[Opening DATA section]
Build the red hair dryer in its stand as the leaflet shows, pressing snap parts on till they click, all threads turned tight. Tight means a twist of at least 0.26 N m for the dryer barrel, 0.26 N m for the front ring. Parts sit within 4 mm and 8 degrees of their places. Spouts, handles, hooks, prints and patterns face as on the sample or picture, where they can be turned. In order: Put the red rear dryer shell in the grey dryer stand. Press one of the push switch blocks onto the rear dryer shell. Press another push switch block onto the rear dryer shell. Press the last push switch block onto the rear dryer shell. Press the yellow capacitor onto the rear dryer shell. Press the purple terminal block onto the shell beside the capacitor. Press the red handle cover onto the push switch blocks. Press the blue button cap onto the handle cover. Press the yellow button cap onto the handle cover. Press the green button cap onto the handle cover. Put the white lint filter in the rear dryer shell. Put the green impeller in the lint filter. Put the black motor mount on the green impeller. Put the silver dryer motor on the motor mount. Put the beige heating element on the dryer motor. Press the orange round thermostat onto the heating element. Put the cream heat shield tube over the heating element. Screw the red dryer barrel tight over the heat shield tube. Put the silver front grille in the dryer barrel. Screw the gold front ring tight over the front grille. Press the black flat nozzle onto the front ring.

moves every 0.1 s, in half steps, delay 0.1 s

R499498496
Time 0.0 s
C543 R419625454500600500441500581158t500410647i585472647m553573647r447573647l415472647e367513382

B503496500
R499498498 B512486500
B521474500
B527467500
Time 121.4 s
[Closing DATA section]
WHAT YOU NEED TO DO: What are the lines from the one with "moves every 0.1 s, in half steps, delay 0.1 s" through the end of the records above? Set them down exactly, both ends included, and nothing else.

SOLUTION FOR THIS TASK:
moves every 0.1 s, in half steps, delay 0.1 s

R499498496
Time 0.0 s
C543 R419625454500600500441500581158t500410647i585472647m553573647r447573647l415472647e367513382

B503496500
R499498498 B512486500
B521474500
B527467500
Time 121.4 s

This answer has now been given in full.